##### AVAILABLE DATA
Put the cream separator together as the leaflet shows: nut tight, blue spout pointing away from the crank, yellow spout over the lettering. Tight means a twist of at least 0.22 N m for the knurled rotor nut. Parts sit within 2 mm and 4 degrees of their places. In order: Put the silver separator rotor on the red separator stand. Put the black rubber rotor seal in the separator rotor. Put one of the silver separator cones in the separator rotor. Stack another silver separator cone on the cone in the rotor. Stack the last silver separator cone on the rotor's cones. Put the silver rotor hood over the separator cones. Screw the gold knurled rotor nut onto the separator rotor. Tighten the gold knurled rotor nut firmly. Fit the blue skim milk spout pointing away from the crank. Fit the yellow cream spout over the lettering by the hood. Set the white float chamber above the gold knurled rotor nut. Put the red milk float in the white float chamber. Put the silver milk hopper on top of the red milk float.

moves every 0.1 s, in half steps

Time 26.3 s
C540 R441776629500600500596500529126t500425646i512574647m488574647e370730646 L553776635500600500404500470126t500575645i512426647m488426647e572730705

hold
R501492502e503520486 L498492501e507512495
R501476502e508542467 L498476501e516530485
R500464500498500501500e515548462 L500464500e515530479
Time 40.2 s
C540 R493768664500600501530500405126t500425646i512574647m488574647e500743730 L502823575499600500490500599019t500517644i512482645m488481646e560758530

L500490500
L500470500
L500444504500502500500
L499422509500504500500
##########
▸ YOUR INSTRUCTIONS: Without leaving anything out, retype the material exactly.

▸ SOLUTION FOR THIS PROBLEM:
Put the cream separator together as the leaflet shows: nut tight, blue spout pointing away from the crank, yellow spout over the lettering. Tight means a twist of at least 0.22 N m for the knurled rotor nut. Parts sit within 2 mm and 4 degrees of their places. In order: Put the silver separator rotor on the red separator stand. Put the black rubber rotor seal in the separator rotor. Put one of the silver separator cones in the separator rotor. Stack another silver separator cone on the cone in the rotor. Stack the last silver separator cone on the rotor's cones. Put the silver rotor hood over the separator cones. Screw the gold knurled rotor nut onto the separator rotor. Tighten the gold knurled rotor nut firmly. Fit the blue skim milk spout pointing away from the crank. Fit the yellow cream spout over the lettering by the hood. Set the white float chamber above the gold knurled rotor nut. Put the red milk float in the white float chamber. Put the silver milk hopper on top of the red milk float.

moves every 0.1 s, in half steps

Time 26.3 s
C540 R441776629500600500596500529126t500425646i512574647m488574647e370730646 L553776635500600500404500470126t500575645i512426647m488426647e572730705

hold
R501492502e503520486 L498492501e507512495
R501476502e508542467 L498476501e516530485
R500464500498500501500e515548462 L500464500e515530479
Time 40.2 s
C540 R493768664500600501530500405126t500425646i512574647m488574647e500743730 L502823575499600500490500599019t500517644i512482645m488481646e560758530

L500490500
L500470500
L500444504500502500500
L499422509500504500500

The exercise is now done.